Closed stevengoossensB closed 3 years ago
For the SSL piece - I will add that for a container deployment, I'd rather have the option of using HTTP or HTTPS, rather than have this rewritten so the core application runs HTTPS out of its own container. For AWS, I prefer to have a load balancer host the HTTPS entrypoint/termination to the application, and then host HTTP-serving nodes in a group configuration from my docker containers. Enabling this approach allows certificate management to be more flexible in both Azure and AWS cloud environments.
Makes sense. How about running the container both on 443, with SSL and 80, without default redirect to SSL? That way everyone can do whatever they want but still use the same container :)
I'm sure that both listeners at the same time will be great. Anyone can always use docker to expose only one of them if they desire.

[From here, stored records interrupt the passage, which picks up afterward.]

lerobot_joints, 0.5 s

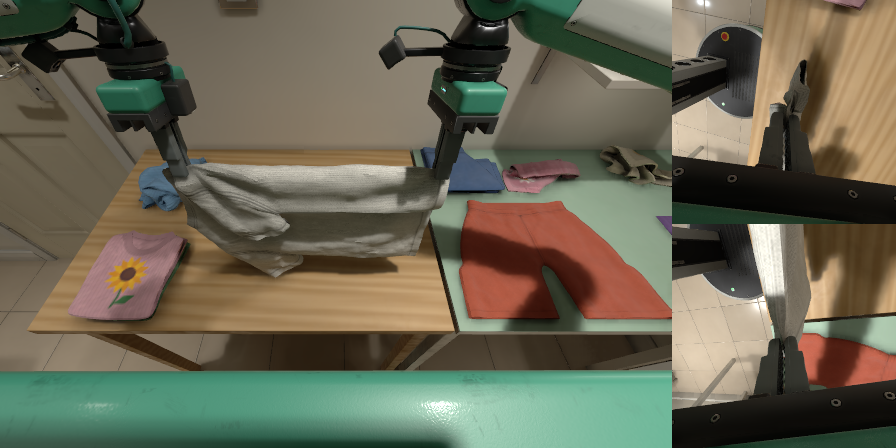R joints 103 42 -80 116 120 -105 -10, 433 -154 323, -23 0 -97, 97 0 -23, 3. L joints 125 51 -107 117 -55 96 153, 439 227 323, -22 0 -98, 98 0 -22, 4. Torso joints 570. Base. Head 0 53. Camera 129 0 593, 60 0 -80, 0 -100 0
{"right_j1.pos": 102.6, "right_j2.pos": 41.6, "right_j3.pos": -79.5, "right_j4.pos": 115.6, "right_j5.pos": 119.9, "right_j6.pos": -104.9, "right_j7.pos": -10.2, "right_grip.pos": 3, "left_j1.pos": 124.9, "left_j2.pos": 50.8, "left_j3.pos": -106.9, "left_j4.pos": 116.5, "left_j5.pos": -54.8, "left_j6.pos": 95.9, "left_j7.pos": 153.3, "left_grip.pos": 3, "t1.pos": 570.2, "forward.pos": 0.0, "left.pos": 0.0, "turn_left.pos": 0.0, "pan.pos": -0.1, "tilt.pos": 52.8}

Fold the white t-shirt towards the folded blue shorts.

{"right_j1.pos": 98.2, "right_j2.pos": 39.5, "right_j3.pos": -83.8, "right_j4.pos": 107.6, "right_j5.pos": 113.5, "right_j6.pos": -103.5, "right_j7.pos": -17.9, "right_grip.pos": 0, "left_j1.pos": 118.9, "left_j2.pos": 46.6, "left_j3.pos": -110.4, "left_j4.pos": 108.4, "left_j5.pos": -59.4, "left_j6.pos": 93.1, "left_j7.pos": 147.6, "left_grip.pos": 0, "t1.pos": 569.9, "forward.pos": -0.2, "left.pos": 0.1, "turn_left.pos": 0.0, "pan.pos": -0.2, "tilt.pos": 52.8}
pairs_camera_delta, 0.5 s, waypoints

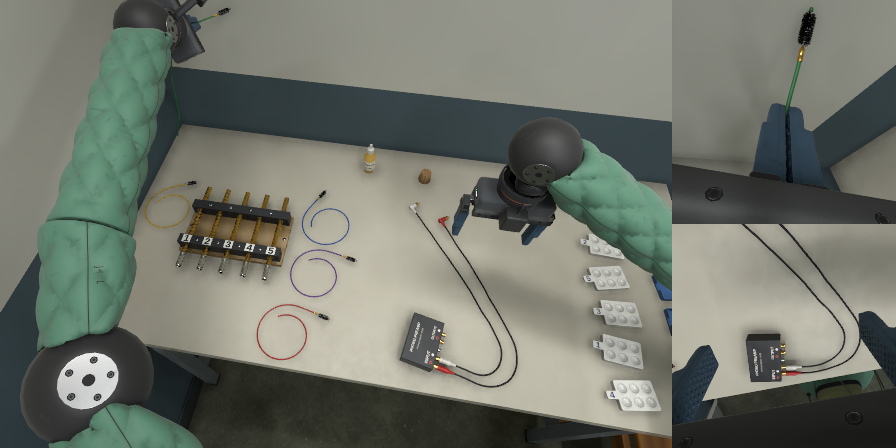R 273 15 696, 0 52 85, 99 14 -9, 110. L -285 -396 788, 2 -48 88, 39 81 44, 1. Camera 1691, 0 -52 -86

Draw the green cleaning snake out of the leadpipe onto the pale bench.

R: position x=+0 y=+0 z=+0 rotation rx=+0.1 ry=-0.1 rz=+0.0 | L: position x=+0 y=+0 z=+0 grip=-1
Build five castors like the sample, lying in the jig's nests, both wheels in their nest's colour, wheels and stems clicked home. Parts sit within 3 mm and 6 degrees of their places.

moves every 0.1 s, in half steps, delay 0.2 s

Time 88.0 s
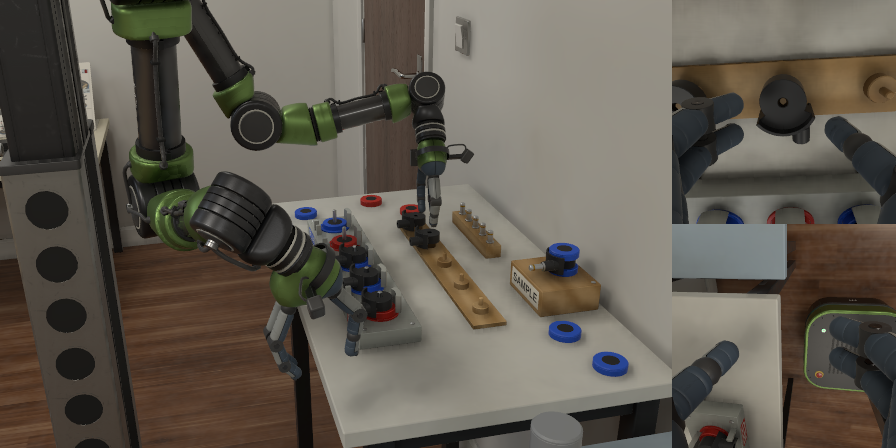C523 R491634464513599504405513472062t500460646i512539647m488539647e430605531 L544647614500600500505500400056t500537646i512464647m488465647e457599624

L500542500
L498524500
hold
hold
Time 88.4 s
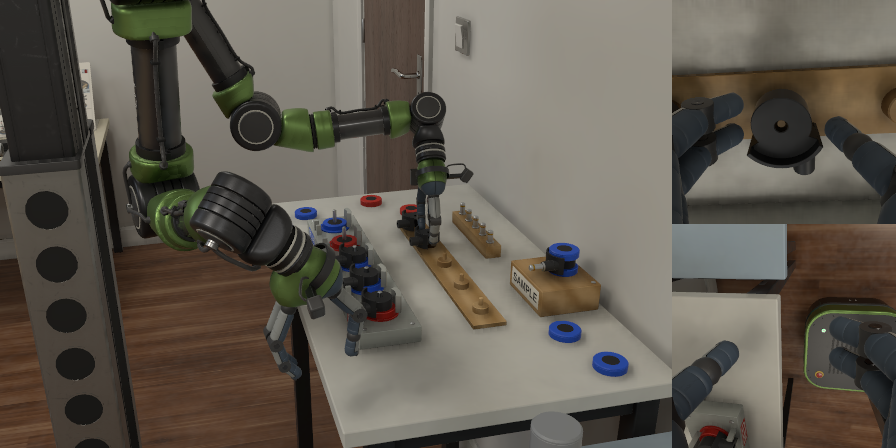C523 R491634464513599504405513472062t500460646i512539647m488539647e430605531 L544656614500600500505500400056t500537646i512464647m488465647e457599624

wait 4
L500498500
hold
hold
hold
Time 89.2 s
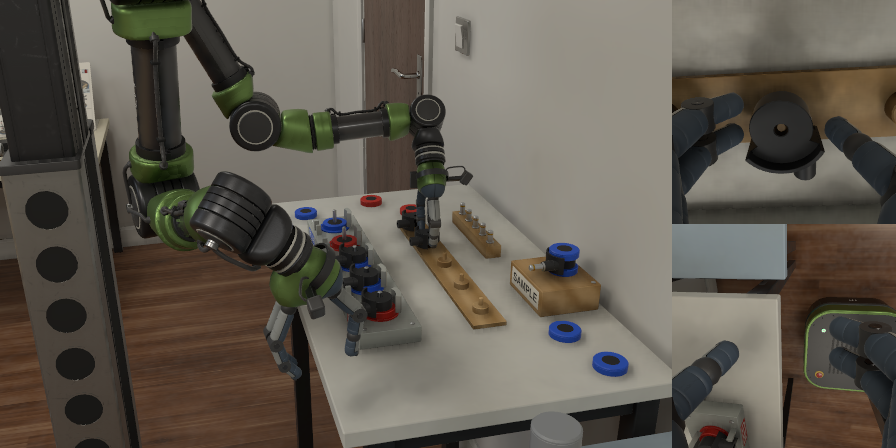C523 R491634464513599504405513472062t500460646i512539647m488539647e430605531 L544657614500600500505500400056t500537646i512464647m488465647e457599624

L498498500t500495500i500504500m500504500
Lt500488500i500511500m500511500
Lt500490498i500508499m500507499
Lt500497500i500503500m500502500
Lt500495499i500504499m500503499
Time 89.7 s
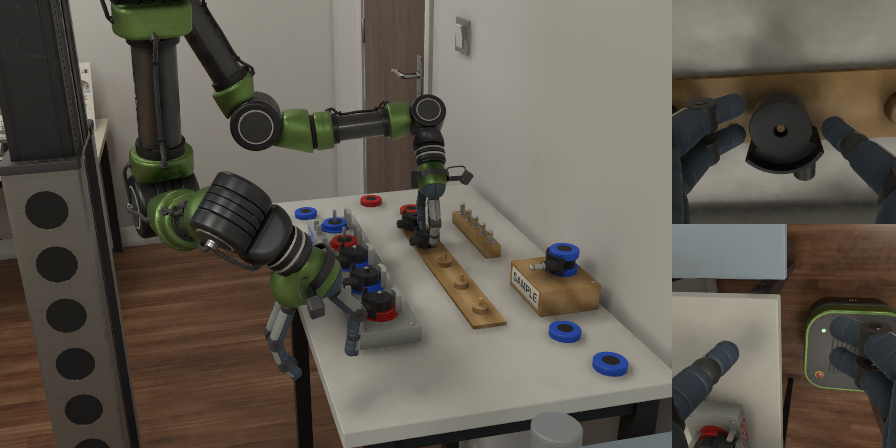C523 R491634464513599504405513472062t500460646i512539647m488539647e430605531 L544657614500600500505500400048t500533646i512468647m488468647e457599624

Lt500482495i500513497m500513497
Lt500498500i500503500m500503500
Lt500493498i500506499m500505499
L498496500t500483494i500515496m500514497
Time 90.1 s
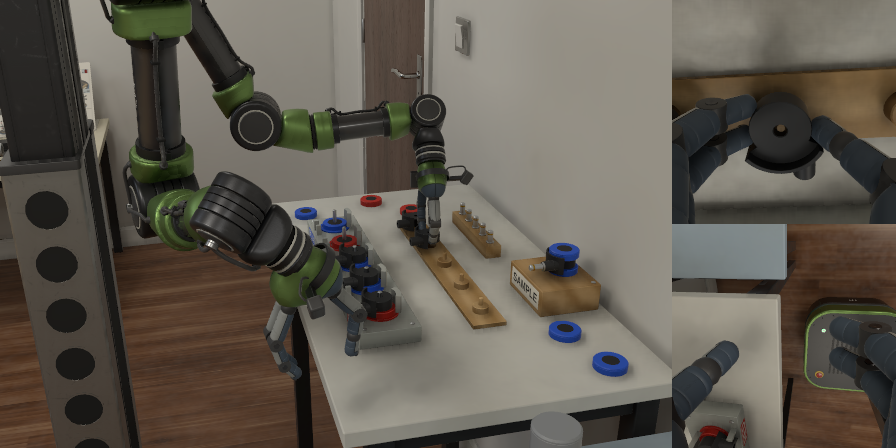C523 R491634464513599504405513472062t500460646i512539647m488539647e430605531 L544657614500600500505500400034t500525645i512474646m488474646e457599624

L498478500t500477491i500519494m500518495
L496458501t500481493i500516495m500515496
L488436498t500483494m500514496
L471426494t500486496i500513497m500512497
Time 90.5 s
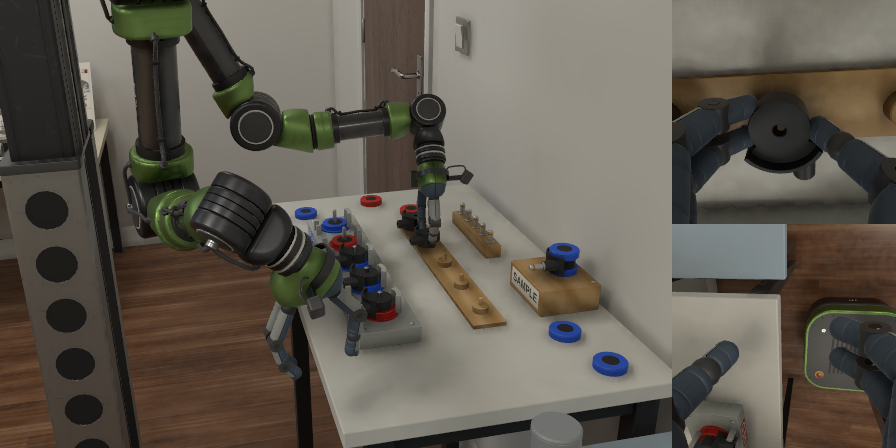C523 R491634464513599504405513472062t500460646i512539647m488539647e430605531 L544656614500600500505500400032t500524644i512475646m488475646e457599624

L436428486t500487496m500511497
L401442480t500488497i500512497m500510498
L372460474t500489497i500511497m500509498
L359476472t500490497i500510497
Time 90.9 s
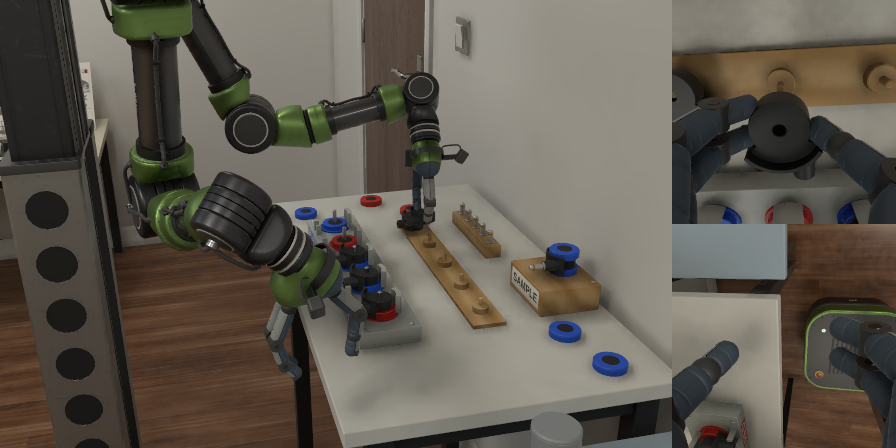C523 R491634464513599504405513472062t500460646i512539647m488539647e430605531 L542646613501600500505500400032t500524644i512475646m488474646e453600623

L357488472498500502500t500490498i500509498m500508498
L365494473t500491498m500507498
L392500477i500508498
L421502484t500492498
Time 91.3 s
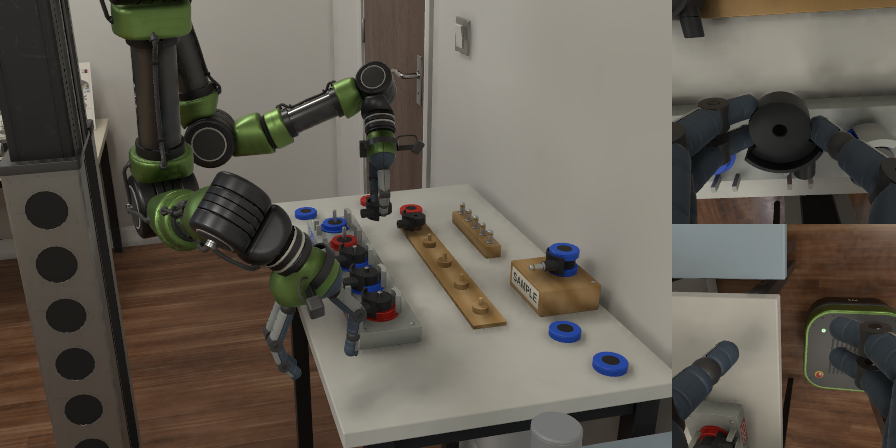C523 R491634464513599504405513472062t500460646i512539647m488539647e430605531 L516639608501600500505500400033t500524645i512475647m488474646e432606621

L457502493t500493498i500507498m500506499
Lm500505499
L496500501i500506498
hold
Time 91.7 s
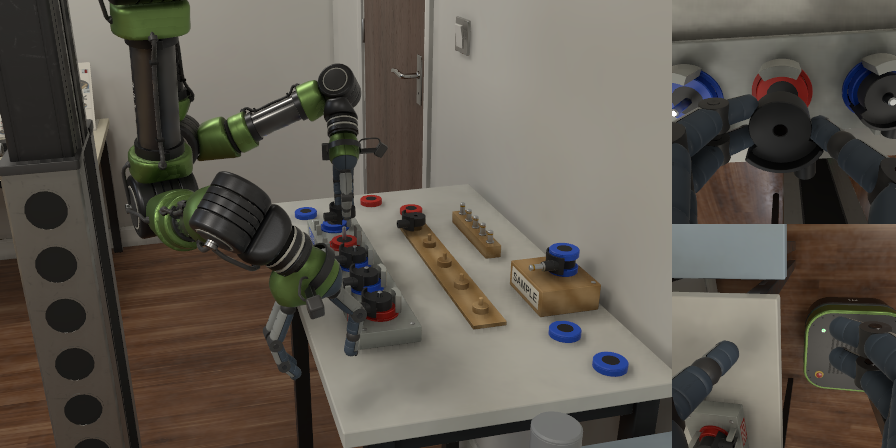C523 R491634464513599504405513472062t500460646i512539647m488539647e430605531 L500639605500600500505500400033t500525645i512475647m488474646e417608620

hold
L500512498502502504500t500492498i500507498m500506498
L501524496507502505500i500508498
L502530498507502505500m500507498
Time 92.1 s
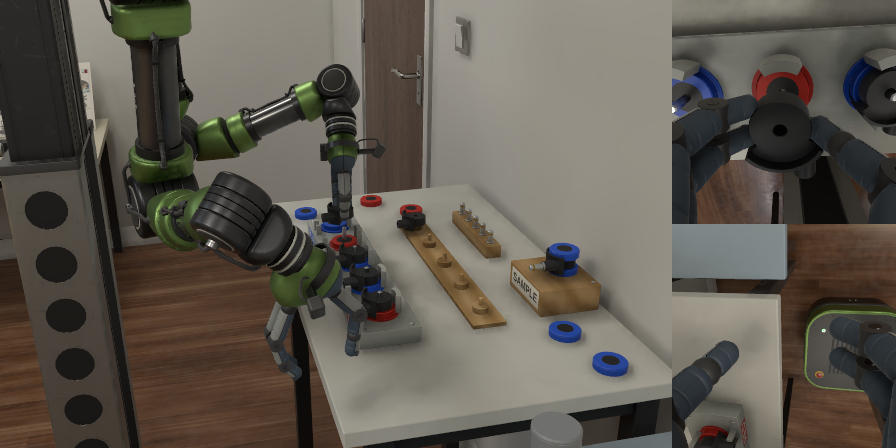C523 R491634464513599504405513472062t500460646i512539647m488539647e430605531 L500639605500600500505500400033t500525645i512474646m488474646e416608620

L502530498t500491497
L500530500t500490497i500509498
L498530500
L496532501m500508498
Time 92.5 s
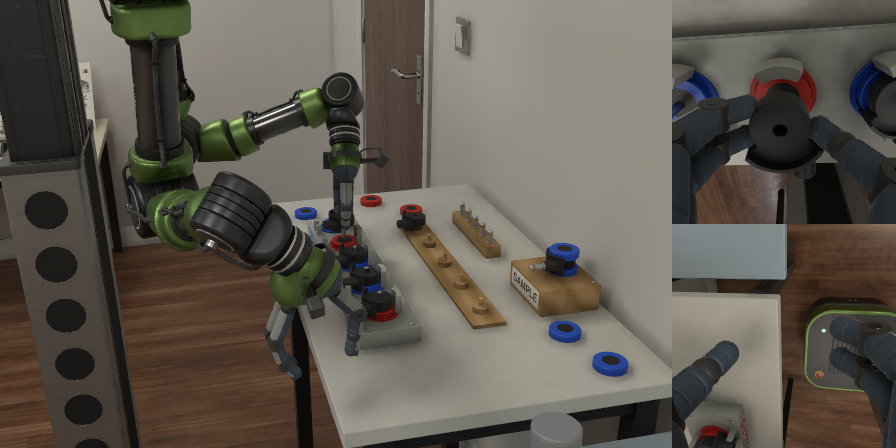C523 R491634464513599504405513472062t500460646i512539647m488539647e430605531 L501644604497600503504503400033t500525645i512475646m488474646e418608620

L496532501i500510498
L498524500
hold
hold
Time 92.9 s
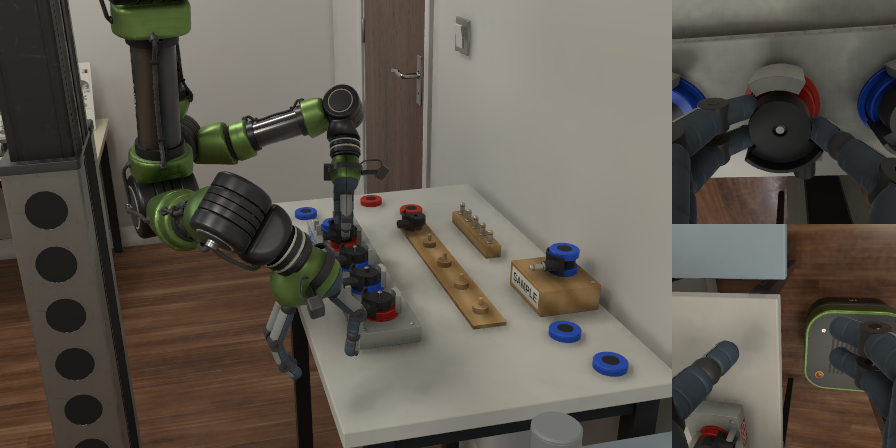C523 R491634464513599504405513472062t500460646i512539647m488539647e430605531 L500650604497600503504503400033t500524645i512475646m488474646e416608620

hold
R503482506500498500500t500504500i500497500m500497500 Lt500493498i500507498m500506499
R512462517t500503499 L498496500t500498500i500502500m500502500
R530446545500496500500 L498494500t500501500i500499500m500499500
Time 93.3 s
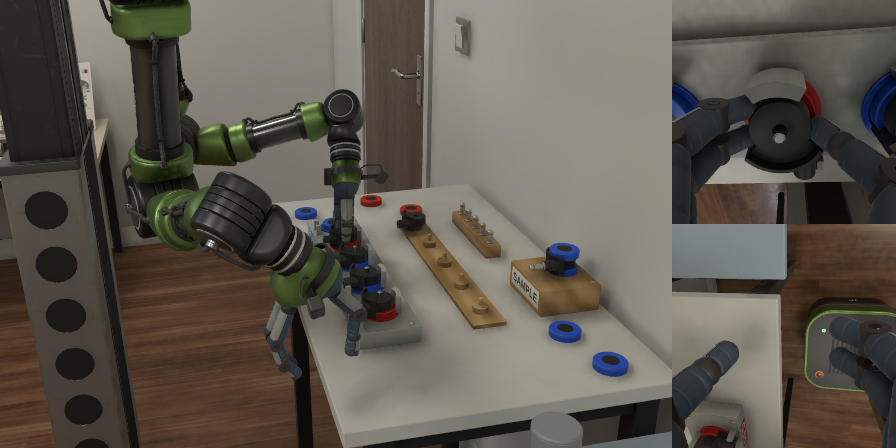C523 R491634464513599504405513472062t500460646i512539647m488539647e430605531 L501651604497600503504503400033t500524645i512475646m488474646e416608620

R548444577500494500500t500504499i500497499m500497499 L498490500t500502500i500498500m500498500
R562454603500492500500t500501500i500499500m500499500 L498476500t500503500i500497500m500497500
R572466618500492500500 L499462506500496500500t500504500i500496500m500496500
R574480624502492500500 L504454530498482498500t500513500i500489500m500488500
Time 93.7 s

This is implemented now. The container runs the service both on port 443 and port 80 without redirect.
If this is fine for you, I can merge it.
For me it's fine and works as designed.
Thank you!
Hi, I have found a problem in the dockerfile line 25 and 32. Due to the COPY operation on line 25 not specifying ownership the execution of INSTALL_NODB.sh on line 32 fails due to user "misp" not having enough permissions.
This can easily be solved by adding --chown=misp:misp to the COPY operation.
I hope this is the right way for me to make you aware of the issue/solution, if not please say so and I will do my best to improve in the future.
Hi, I have found a problem in the dockerfile line 25 and 32. Due to the COPY operation on line 25 not specifying ownership the execution of INSTALL_NODB.sh on line 32 fails due to user "misp" not having enough permissions.
This can easily be solved by adding --chown=misp:misp to the COPY operation.
I hope this is the right way for me to make you aware of the issue/solution, if not please say so and I will do my best to improve in the future.
Since this has already been merged, it might be best to submit the fix as a new Pull Request, and reference this PR as the changeset that introduced the problem, or open a new Issue explaining the fix and reference this PR - that way the defect gets tracked as an open issue in GitHub.
I've rewritten the Dockerfile so it uses the Installerscript and installs all but the Database in the container. This includes GPG key generation, SSL setup,... which makes part of what was done in the run.sh file obsolete.
Since the container itself now runs SSL, the Docker compose file with NGINX in front of MISP is obsolete so I removed that as well. Maybe the PR should move to a different branch because of the big change compared to the old container.